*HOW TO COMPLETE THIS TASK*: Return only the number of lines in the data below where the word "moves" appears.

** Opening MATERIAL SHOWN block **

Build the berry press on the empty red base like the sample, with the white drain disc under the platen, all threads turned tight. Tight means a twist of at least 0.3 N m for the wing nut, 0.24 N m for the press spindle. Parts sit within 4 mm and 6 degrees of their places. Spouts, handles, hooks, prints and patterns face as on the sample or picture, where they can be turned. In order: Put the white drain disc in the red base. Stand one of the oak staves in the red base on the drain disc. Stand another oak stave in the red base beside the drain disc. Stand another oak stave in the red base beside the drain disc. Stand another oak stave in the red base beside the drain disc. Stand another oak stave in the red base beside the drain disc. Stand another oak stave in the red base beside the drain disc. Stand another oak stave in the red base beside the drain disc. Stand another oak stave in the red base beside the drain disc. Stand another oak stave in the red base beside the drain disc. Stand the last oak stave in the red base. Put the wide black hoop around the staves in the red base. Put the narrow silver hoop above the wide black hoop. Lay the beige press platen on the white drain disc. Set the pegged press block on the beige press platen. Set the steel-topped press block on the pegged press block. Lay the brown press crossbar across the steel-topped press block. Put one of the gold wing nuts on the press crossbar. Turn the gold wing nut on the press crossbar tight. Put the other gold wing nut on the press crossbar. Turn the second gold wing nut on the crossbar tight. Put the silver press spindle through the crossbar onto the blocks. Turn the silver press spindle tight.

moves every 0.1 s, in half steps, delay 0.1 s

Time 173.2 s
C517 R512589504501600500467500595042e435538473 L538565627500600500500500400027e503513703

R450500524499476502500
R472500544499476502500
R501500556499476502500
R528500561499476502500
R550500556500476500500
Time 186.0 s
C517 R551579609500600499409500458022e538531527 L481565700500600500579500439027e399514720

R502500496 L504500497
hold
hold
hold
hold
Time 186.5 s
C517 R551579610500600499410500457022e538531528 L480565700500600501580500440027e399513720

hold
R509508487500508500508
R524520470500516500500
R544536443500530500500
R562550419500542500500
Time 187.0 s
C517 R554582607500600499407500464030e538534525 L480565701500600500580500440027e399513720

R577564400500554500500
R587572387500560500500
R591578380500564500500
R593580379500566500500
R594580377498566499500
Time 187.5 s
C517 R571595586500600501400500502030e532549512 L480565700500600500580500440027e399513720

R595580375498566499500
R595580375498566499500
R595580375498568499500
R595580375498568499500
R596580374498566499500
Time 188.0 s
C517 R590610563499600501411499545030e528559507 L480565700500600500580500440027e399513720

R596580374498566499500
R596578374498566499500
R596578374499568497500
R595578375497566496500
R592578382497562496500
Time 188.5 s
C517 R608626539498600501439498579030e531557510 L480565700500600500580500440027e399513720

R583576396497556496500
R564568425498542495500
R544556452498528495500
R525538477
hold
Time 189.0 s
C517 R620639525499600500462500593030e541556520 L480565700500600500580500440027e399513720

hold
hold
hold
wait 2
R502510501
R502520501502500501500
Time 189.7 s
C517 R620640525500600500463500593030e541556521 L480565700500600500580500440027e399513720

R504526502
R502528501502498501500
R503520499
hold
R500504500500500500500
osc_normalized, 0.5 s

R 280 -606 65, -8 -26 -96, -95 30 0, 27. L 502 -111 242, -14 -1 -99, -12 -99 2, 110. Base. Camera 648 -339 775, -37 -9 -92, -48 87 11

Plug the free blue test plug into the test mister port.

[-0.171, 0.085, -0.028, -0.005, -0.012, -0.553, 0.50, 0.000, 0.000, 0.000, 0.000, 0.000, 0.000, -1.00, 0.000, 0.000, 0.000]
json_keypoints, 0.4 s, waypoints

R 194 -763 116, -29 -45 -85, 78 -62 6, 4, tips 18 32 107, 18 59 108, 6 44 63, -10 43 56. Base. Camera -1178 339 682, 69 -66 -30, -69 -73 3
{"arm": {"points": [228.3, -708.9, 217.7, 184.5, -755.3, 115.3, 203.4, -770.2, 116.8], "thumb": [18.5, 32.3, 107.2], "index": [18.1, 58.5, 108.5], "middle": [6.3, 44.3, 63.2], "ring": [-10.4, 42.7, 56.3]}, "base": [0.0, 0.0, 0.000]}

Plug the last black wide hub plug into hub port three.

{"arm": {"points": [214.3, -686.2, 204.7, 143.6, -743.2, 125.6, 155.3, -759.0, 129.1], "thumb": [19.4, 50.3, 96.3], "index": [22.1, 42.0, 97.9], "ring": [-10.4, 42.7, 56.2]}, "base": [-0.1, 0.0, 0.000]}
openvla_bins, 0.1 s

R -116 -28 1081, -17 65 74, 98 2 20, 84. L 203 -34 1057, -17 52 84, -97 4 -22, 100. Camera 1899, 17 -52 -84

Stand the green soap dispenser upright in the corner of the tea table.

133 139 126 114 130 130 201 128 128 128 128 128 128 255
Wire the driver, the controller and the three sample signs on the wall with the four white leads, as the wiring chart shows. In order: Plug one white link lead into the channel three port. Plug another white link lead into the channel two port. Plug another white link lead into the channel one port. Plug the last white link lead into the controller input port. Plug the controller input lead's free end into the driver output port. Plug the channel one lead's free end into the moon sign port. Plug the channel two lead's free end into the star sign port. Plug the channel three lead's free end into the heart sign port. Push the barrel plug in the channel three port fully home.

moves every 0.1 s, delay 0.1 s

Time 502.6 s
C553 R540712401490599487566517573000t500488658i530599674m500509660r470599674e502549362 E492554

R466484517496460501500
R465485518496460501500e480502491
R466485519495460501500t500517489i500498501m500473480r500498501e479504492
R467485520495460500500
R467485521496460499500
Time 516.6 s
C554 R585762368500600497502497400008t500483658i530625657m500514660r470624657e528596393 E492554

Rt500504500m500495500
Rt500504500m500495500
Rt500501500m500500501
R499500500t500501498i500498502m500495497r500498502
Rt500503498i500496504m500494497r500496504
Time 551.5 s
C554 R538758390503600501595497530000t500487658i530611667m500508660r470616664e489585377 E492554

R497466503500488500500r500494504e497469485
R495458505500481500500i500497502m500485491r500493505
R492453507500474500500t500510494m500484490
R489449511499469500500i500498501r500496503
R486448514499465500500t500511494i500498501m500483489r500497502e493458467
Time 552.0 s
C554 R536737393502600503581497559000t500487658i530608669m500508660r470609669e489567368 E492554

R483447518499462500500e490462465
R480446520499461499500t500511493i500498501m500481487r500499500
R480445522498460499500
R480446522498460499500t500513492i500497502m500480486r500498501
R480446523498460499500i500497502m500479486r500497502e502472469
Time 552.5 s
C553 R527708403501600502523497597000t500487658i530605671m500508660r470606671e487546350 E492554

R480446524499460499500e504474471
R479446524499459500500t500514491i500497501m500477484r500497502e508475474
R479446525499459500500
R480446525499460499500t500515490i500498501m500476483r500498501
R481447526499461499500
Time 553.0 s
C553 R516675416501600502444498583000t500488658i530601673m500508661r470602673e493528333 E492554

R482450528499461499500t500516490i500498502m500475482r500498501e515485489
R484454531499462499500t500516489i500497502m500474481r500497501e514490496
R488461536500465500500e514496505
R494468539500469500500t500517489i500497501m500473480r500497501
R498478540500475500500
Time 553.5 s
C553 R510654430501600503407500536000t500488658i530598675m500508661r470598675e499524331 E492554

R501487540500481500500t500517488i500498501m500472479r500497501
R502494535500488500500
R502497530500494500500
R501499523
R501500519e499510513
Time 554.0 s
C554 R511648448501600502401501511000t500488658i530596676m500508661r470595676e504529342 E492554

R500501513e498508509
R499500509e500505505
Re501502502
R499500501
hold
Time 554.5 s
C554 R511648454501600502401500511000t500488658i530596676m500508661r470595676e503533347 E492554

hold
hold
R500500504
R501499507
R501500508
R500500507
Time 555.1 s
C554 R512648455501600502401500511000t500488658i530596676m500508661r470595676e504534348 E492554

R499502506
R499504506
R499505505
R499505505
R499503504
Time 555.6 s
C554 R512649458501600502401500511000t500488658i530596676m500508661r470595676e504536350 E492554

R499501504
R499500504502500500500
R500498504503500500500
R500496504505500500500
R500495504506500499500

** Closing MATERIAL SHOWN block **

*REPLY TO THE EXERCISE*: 2